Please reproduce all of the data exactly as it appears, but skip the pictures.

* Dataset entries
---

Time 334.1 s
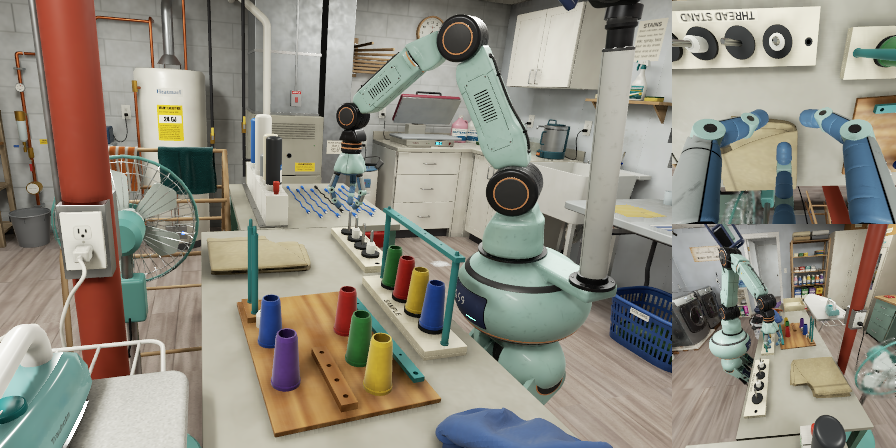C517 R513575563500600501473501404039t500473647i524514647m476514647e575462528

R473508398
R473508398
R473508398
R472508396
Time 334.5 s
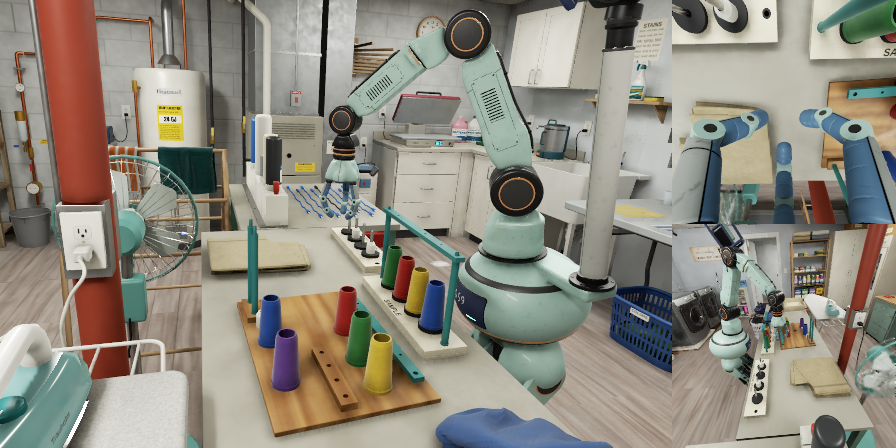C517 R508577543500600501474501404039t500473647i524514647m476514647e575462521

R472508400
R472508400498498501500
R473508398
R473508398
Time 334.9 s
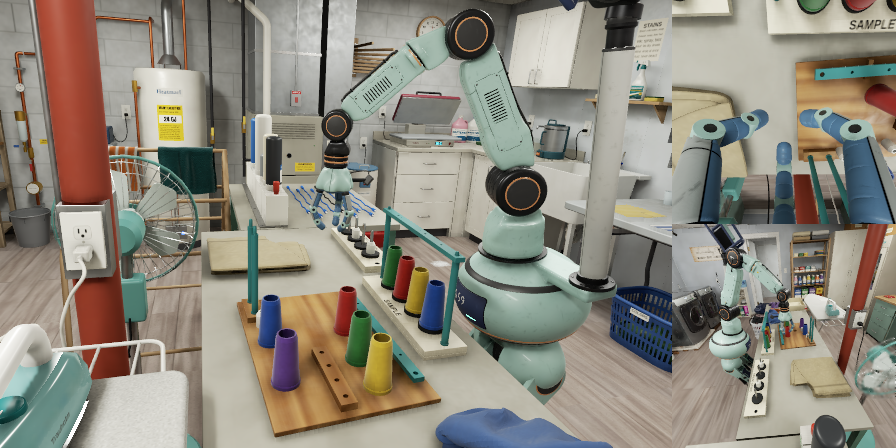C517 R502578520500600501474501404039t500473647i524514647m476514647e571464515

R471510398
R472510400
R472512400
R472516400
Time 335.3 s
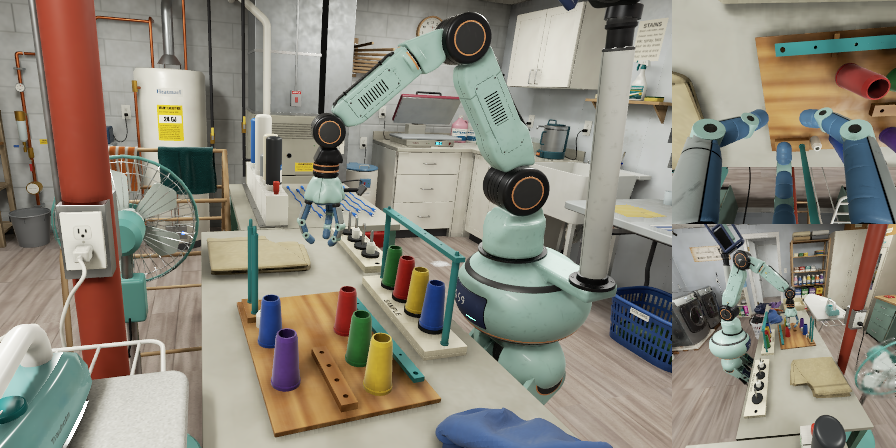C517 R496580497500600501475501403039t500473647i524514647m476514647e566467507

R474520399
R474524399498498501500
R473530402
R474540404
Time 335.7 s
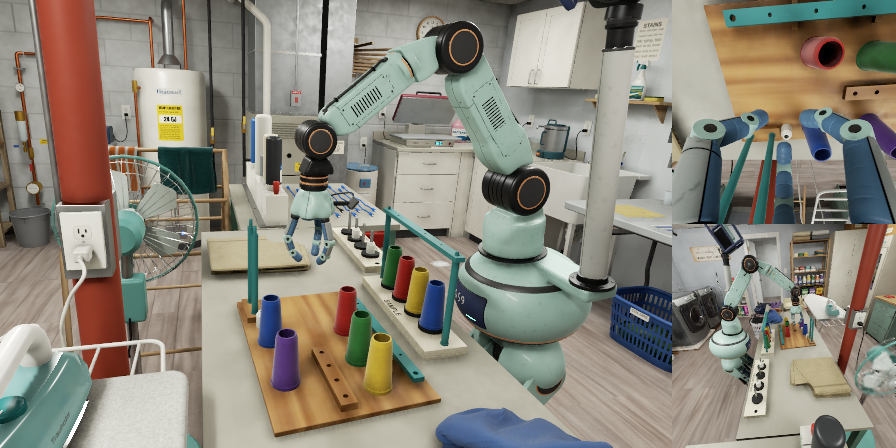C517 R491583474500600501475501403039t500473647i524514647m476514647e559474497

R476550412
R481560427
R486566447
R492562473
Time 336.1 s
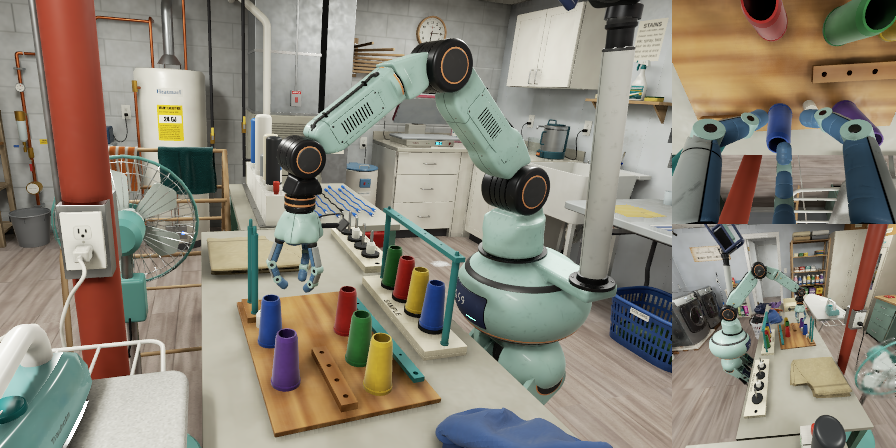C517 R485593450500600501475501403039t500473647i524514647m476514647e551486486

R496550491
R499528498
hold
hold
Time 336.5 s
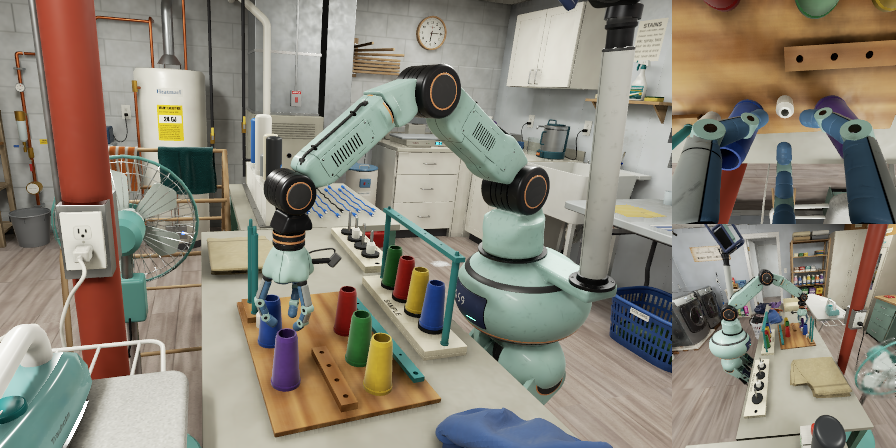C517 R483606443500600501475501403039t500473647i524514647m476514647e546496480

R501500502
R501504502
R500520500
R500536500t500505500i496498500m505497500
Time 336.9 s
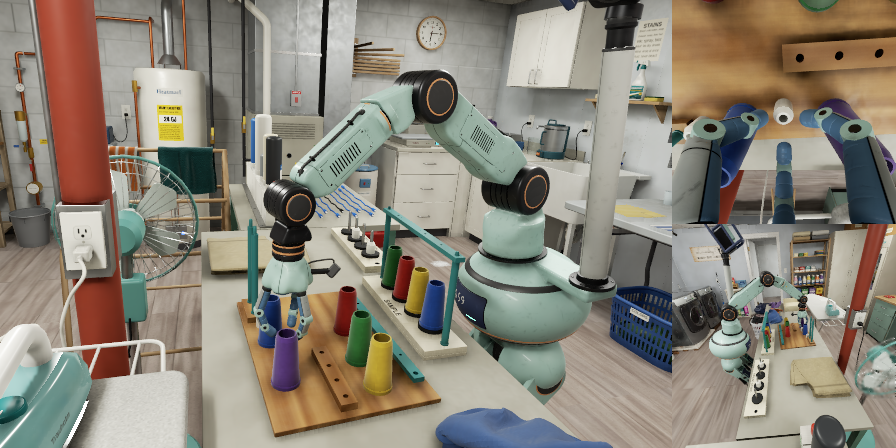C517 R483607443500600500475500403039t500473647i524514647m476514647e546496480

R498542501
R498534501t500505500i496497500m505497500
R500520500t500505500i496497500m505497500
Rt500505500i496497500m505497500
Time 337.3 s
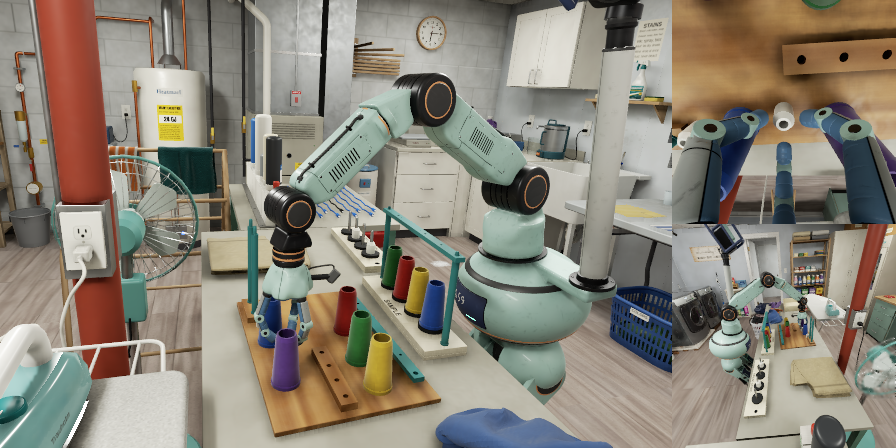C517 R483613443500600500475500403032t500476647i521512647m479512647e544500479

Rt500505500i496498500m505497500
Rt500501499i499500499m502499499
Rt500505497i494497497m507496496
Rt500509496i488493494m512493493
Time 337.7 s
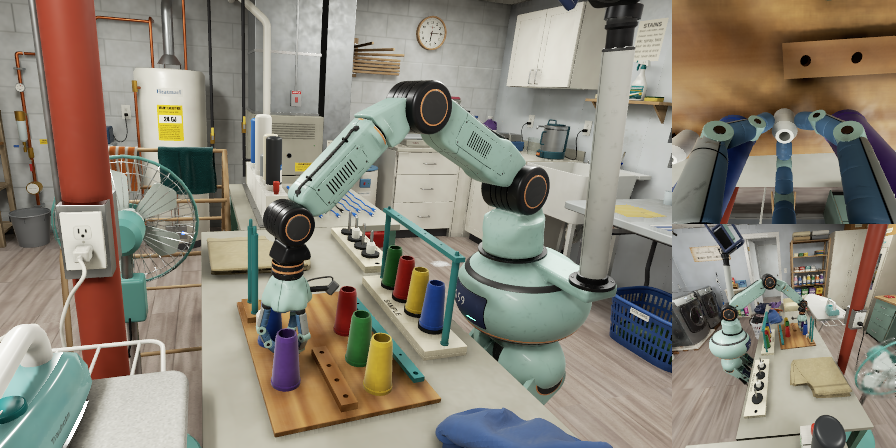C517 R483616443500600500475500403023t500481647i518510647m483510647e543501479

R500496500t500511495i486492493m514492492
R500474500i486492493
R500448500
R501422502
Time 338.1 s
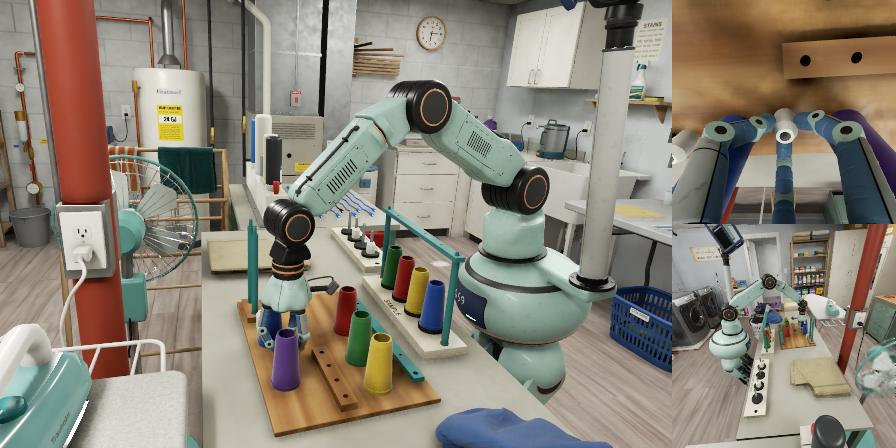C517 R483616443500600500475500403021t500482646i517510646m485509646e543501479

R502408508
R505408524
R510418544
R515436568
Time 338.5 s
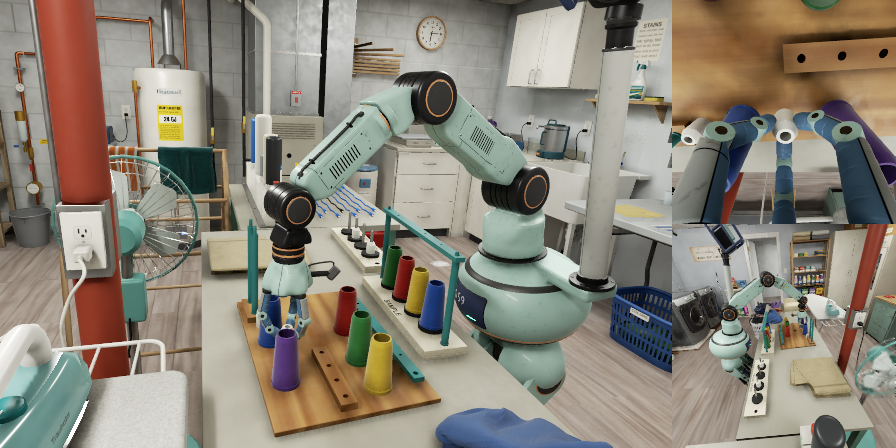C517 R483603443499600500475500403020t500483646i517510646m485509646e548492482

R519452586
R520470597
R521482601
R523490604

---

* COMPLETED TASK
Time 334.1 s
C517 R513575563500600501473501404039t500473647i524514647m476514647e575462528

R473508398
R473508398
R473508398
R472508396
Time 334.5 s
C517 R508577543500600501474501404039t500473647i524514647m476514647e575462521

R472508400
R472508400498498501500
R473508398
R473508398
Time 334.9 s
C517 R502578520500600501474501404039t500473647i524514647m476514647e571464515

R471510398
R472510400
R472512400
R472516400
Time 335.3 s
C517 R496580497500600501475501403039t500473647i524514647m476514647e566467507

R474520399
R474524399498498501500
R473530402
R474540404
Time 335.7 s
C517 R491583474500600501475501403039t500473647i524514647m476514647e559474497

R476550412
R481560427
R486566447
R492562473
Time 336.1 s
C517 R485593450500600501475501403039t500473647i524514647m476514647e551486486

R496550491
R499528498
hold
hold
Time 336.5 s
C517 R483606443500600501475501403039t500473647i524514647m476514647e546496480

R501500502
R501504502
R500520500
R500536500t500505500i496498500m505497500
Time 336.9 s
C517 R483607443500600500475500403039t500473647i524514647m476514647e546496480

R498542501
R498534501t500505500i496497500m505497500
R500520500t500505500i496497500m505497500
Rt500505500i496497500m505497500
Time 337.3 s
C517 R483613443500600500475500403032t500476647i521512647m479512647e544500479

Rt500505500i496498500m505497500
Rt500501499i499500499m502499499
Rt500505497i494497497m507496496
Rt500509496i488493494m512493493
Time 337.7 s
C517 R483616443500600500475500403023t500481647i518510647m483510647e543501479

R500496500t500511495i486492493m514492492
R500474500i486492493
R500448500
R501422502
Time 338.1 s
C517 R483616443500600500475500403021t500482646i517510646m485509646e543501479

R502408508
R505408524
R510418544
R515436568
Time 338.5 s
C517 R483603443499600500475500403020t500483646i517510646m485509646e548492482

R519452586
R520470597
R521482601
R523490604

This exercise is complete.